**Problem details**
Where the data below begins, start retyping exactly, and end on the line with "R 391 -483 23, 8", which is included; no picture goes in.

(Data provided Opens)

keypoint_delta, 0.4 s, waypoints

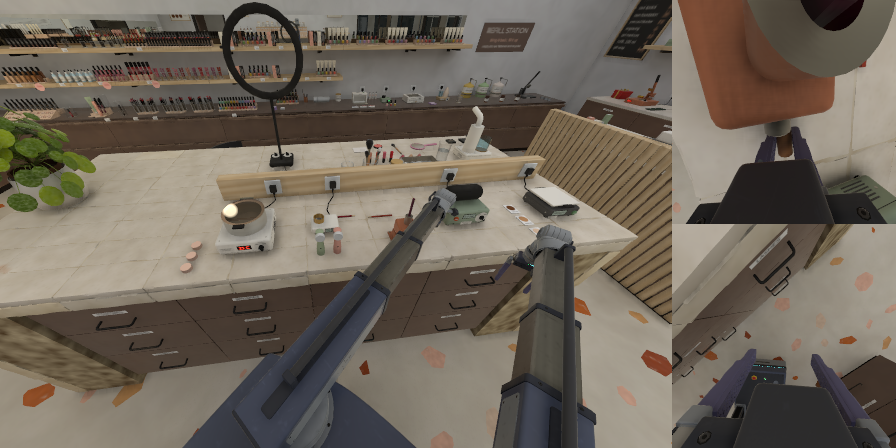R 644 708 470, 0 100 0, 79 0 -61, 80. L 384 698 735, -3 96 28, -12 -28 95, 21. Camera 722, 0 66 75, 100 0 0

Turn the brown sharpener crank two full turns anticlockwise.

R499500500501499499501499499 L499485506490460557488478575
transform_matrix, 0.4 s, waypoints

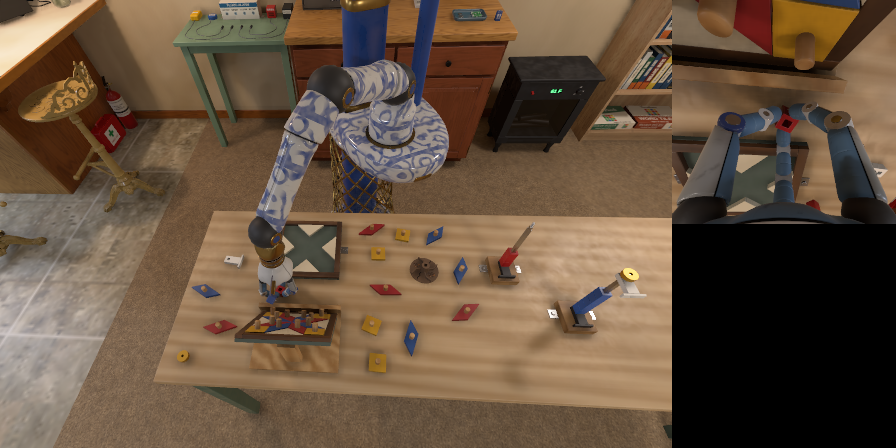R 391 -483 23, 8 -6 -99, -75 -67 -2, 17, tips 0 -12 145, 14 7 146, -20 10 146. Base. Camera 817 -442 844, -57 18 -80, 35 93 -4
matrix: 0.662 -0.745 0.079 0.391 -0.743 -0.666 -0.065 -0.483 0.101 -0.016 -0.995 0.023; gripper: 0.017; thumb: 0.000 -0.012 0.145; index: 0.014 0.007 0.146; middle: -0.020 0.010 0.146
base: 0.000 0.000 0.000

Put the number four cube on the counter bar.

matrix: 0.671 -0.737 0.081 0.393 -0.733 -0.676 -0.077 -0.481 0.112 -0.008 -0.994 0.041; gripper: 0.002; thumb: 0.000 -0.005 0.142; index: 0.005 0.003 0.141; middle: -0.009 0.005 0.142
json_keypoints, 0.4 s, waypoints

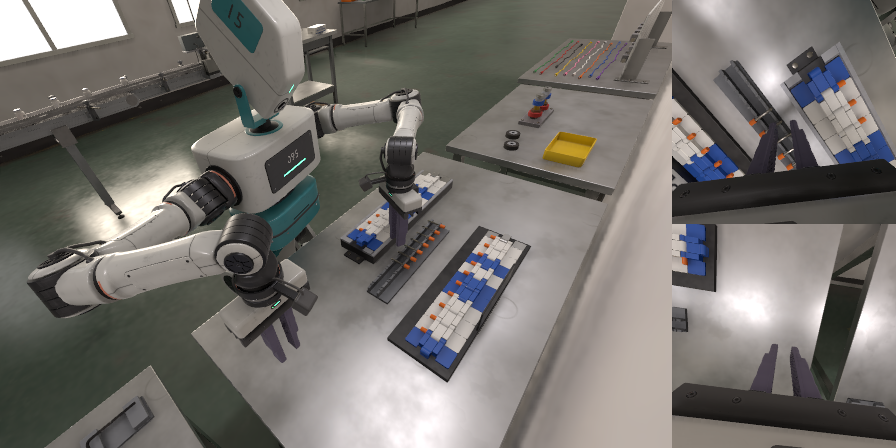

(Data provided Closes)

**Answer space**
keypoint_delta, 0.4 s, waypoints

R 644 708 470, 0 100 0, 79 0 -61, 80. L 384 698 735, -3 96 28, -12 -28 95, 21. Camera 722, 0 66 75, 100 0 0

Turn the brown sharpener crank two full turns anticlockwise.

R499500500501499499501499499 L499485506490460557488478575
transform_matrix, 0.4 s, waypoints

R 391 -483 23, 8 -6 -99, -75 -67 -2, 17, tips 0 -12 145, 14 7 146, -20 10 146. Base. Camera 817 -442 844, -57 18 -80, 35 93 -4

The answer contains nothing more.